Working piston: stroke = 8 mm; diameter = 20 mm; length = 14 mm
Displacer: stroke = 15 mm; diameter = 60 mm; length = 70 mm
Construction manual and technical drawings for this machine on inquiry about email in:
We observe 1 revolution of the engine after Fig. 9
Fig.12 is identical with Fig.9, however, represented here on a cross section for a better presentation of the positions of displacer and working piston. Fig.12 shows the starting position at the crankshaft angle 0 °. In the following 3 pictures the machine has rotated further always 90 ° crank angle. Then the machine reaches the starting position again like in Fig.12.
Further type of the Stirling engine: the a-type Stirling engine
Fig.11 shows the so-called b-type Stirling engine, which is characterized by that its displacer and its working piston are accommodated in one space. The b-type Stirling Engine is a 1 cylinder machine. This engine is built for small to middle power. Besides there is the 2-cylinder 2-piston machine, that is the so-called a-type Stirling engine, which is built for middle to large power. Since this Homepage reports of the new development of a quadruple working a-type Stirling engine, also the function of this engine type is to be discussed. Fig.16 shows the most important details of the a-type engine.

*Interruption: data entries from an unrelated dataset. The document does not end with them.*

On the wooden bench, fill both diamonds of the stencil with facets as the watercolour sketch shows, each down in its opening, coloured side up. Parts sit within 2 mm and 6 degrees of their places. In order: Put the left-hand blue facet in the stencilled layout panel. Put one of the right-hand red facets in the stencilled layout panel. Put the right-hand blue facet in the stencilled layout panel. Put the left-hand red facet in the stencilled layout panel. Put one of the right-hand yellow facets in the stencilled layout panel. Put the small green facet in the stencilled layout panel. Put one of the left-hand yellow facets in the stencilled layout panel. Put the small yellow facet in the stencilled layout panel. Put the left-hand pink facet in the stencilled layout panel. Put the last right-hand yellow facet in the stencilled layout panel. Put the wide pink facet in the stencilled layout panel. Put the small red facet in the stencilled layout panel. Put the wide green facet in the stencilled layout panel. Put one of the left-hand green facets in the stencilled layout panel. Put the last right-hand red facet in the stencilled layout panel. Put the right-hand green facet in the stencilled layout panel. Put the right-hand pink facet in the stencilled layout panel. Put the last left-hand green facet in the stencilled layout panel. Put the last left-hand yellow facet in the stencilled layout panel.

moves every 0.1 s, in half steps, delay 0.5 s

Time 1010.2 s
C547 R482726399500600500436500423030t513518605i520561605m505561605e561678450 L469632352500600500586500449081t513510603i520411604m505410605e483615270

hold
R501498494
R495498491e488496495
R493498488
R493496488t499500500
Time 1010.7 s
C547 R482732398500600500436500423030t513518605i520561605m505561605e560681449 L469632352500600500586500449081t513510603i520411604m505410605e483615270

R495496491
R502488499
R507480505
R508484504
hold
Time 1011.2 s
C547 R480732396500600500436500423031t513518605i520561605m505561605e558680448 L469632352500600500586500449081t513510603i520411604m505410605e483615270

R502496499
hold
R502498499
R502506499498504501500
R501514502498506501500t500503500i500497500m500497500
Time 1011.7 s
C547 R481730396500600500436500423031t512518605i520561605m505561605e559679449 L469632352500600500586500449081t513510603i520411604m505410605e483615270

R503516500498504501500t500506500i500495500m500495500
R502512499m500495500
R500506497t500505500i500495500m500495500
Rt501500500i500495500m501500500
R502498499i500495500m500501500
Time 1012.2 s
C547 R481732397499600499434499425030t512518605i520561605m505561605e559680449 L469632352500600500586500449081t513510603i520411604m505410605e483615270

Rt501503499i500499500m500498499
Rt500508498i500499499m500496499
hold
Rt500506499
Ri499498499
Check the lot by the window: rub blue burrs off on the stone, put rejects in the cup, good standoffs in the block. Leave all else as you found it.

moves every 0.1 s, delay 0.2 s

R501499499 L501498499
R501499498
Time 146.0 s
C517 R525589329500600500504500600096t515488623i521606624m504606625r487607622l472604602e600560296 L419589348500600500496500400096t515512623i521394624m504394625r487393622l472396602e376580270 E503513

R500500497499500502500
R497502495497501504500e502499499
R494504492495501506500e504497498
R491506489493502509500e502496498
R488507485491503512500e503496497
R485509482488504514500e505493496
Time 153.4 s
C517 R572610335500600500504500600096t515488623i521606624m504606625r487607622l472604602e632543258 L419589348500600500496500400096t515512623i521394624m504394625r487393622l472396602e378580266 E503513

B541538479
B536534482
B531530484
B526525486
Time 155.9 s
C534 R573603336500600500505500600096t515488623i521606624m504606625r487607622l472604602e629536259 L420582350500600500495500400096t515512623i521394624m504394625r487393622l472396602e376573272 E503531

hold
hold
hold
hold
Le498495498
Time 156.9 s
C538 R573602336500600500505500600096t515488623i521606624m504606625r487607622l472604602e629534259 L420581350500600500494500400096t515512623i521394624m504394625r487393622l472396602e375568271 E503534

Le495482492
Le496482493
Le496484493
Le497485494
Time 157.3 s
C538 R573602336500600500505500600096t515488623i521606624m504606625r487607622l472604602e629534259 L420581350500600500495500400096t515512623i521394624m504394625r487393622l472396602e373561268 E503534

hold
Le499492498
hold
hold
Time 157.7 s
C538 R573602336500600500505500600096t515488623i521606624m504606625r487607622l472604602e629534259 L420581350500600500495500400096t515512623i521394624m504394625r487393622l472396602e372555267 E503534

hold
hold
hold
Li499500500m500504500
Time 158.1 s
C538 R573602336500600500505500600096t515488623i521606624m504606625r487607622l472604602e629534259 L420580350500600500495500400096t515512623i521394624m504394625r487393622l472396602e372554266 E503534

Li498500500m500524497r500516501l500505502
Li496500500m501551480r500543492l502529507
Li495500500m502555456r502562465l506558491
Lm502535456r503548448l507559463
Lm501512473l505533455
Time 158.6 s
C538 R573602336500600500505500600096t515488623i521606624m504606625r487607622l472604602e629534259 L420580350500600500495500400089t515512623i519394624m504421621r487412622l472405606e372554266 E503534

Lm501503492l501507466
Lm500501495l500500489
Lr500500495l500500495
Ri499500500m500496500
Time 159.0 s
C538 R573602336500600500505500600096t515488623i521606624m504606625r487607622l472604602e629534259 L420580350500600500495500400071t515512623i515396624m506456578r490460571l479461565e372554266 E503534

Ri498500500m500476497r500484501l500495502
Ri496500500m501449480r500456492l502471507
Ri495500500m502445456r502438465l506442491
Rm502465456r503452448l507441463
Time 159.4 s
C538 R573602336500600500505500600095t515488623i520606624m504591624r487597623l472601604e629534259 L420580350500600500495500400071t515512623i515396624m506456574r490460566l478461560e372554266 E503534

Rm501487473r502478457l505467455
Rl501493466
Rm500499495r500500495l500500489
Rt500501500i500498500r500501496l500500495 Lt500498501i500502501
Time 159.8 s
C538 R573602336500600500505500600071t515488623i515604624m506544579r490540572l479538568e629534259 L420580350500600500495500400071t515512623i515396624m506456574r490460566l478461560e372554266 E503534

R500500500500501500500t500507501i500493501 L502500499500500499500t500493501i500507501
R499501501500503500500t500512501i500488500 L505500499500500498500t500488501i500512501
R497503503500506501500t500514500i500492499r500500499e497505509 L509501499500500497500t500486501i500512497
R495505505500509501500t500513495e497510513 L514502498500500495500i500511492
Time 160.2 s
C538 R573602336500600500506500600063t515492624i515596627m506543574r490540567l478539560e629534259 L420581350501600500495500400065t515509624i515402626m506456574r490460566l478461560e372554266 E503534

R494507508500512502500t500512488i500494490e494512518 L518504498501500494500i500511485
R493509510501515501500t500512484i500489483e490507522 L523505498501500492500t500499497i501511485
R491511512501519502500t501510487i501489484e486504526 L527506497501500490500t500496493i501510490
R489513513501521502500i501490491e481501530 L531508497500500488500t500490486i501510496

In Fig.16 we see two cylinders standing right-angled too each other, the expansion cylinder and
the compression cylinder. Their pistons and their piston rods are working on a common crankpin.
Because of this 90 ° arrangement of the two cylinders this a-type
Stirling engine is called the "V"- engine. The crankshaft is not well visible in
this picture. This engine also needs a flywheel. At the left cylinder head a heater is attached,
here represented by a flame and a bundle of tubes. The right cylinder head is cooled, before its
cylinder head a cooler is connected. The other connecting piece between the cooler and the heater is the
so-called regenerator, whose meaning we discuss further down.
With a lot of a-type Stirling engines the working cylinder is
not heated itself, but as it is shown, between the cylinder head and the Regenerator a separate
heater is set, like in Fig.16. This heater exists of many thin tubes connected to a bundle.
The air flows through the heater tubes into the expansion cylinder and is heated up thereby. The meaning of the heater is
described in the chapter The heat transfer to the working fluid. The cooler also exists of
many thin tubes and is surrounded by a water jacket for cooling the air in the tubes.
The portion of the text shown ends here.